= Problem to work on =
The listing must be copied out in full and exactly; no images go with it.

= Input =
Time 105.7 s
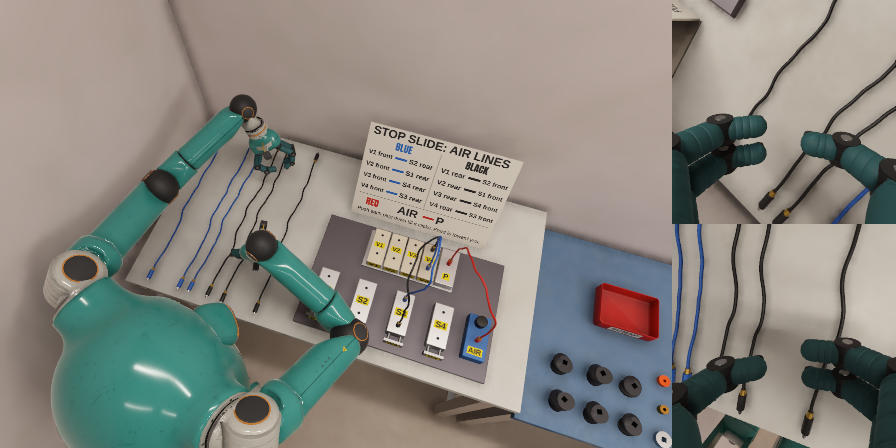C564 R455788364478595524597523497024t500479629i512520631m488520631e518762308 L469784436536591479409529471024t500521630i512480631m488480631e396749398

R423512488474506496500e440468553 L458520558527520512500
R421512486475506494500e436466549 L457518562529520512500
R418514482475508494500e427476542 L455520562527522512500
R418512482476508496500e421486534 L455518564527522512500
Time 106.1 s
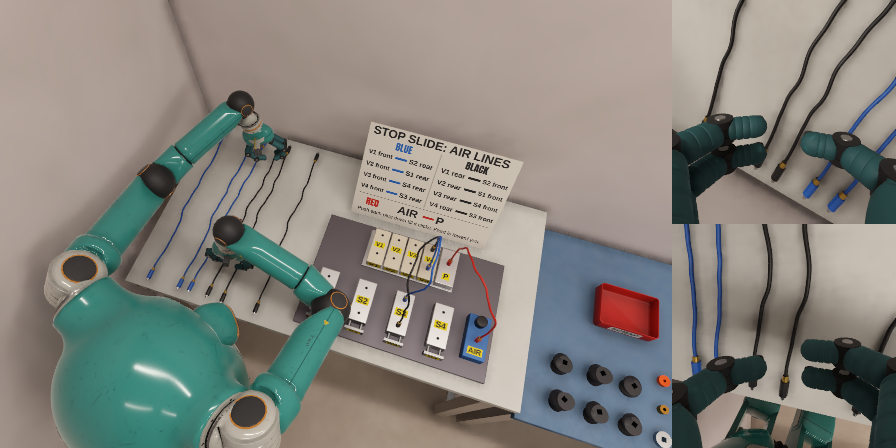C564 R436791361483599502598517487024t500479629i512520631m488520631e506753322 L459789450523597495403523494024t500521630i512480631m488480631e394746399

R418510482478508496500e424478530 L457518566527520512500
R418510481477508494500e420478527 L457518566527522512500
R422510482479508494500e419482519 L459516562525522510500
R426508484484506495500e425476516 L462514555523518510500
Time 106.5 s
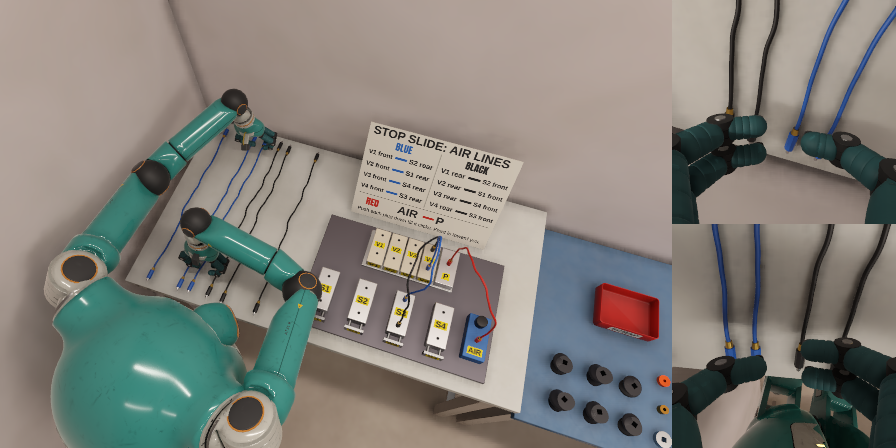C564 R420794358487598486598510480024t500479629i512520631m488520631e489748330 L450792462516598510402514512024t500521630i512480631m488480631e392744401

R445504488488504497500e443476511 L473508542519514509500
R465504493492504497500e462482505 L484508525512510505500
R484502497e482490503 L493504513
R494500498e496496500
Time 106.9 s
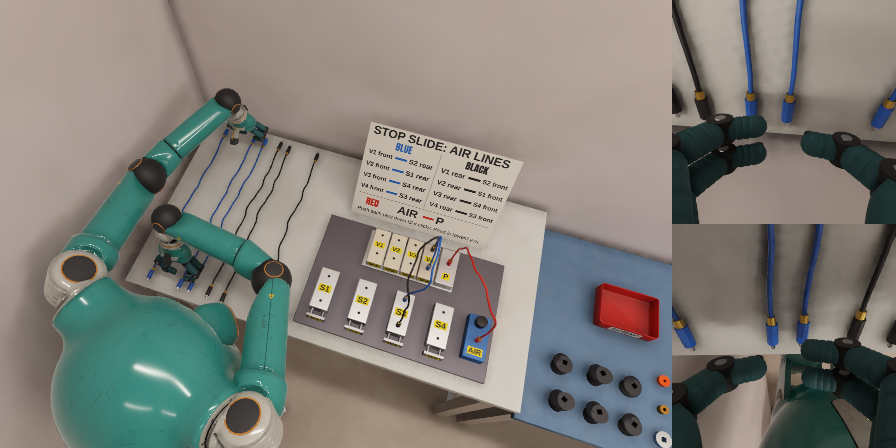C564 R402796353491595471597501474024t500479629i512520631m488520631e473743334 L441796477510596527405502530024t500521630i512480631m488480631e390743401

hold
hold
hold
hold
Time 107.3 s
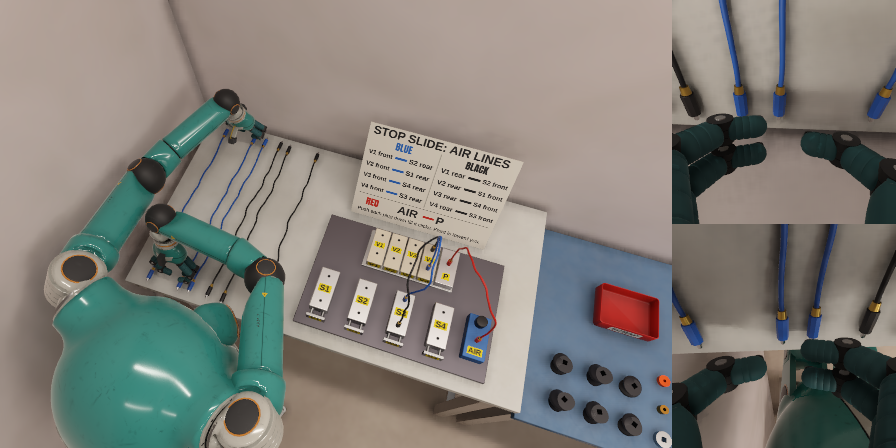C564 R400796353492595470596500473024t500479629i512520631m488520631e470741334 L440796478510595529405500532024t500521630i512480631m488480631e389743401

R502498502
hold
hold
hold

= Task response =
Time 105.7 s
C564 R455788364478595524597523497024t500479629i512520631m488520631e518762308 L469784436536591479409529471024t500521630i512480631m488480631e396749398

R423512488474506496500e440468553 L458520558527520512500
R421512486475506494500e436466549 L457518562529520512500
R418514482475508494500e427476542 L455520562527522512500
R418512482476508496500e421486534 L455518564527522512500
Time 106.1 s
C564 R436791361483599502598517487024t500479629i512520631m488520631e506753322 L459789450523597495403523494024t500521630i512480631m488480631e394746399

R418510482478508496500e424478530 L457518566527520512500
R418510481477508494500e420478527 L457518566527522512500
R422510482479508494500e419482519 L459516562525522510500
R426508484484506495500e425476516 L462514555523518510500
Time 106.5 s
C564 R420794358487598486598510480024t500479629i512520631m488520631e489748330 L450792462516598510402514512024t500521630i512480631m488480631e392744401

R445504488488504497500e443476511 L473508542519514509500
R465504493492504497500e462482505 L484508525512510505500
R484502497e482490503 L493504513
R494500498e496496500
Time 106.9 s
C564 R402796353491595471597501474024t500479629i512520631m488520631e473743334 L441796477510596527405502530024t500521630i512480631m488480631e390743401

hold
hold
hold
hold
Time 107.3 s
C564 R400796353492595470596500473024t500479629i512520631m488520631e470741334 L440796478510595529405500532024t500521630i512480631m488480631e389743401

R502498502
hold
hold
hold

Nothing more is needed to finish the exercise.